That summer, I spent a lot of time with Doni. Not just because I realized early what a smart, quietly fun kid she was. And not because I felt sorry for her. Bethany left town. It wasn't any fun working at Miller’s Diner without her. We had always asked for the night shift because first, the tips were better with the evening menu and second, we liked to have our mornings free. We liked sleeping in. Exploring what new treasures had arrived at Divine's Emporium. Or just sitting somewhere quiet in the park and reading or daydreaming about our futures.
Well, Bethany's
future not only arrived, it snatched her up and dragged her off to Hollywood.

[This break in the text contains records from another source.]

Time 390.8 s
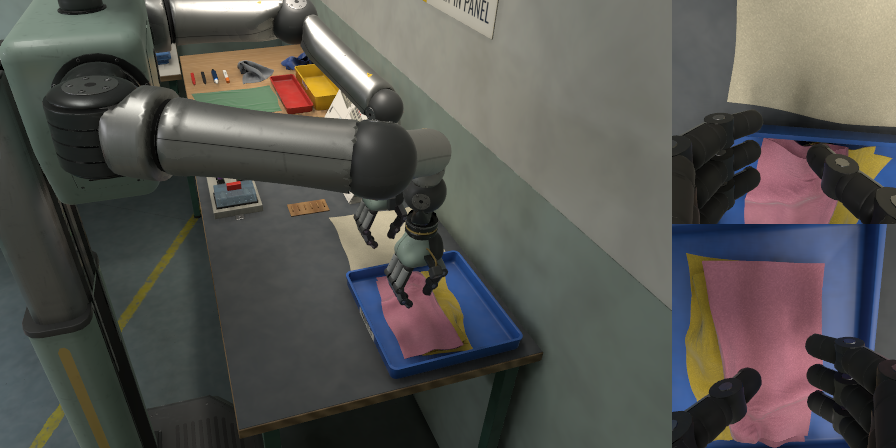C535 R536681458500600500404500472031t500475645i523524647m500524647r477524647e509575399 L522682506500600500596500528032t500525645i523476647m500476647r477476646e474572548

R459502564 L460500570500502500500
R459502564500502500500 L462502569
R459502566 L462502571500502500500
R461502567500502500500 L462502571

So I was pretty much alone. Yeah, I had friends, but nobody I really liked to
hang with, day in and day out. I kept my night job at the diner, because I was
still saving for my dream computer.
Mornings were for
Doni and me. She was quite happy to spend her afternoons and evenings hanging
with Gram and Granddad, talking about books, working in Gram's garden, making a
place for herself. Roots.
She needed those
roots when the Hallidays fought back.
They got pretty
offensive because they had to get defensive. Mr. Carr went after them with
everything he could think of, to protect Doni from them in the future. We would
have preferred to let sleeping dogs lie, meaning doing everything possible to
avoid reminding the Hallidays we existed and Doni was with us. However, the
smart thing was to look for landmines now. We had been dealing with the Grandstones
for generations, here in Neighborlee. So we knew to anticipate the Hallidays
pulling the same kind of dirty tricks, and worse, once they learned just how
rich Doni would be when she reached twenty-one.
For example, the
Grandstones had bought up a bunch of old buildings, intending to get rich off
urban renewal. Kurt Hanson worked for a garage they bought. He quit when that
jerk-face Reggie Grandstone marched into the garage and boasted that he was now
Kurt’s boss. A year later, when Kurt sold a security alarm system he had been
working on at the garage, the Grandstones claimed that anything invented by
their employees was automatically their property. Even when they didn't sign
any agreement regarding intellectual property and work-for-hire.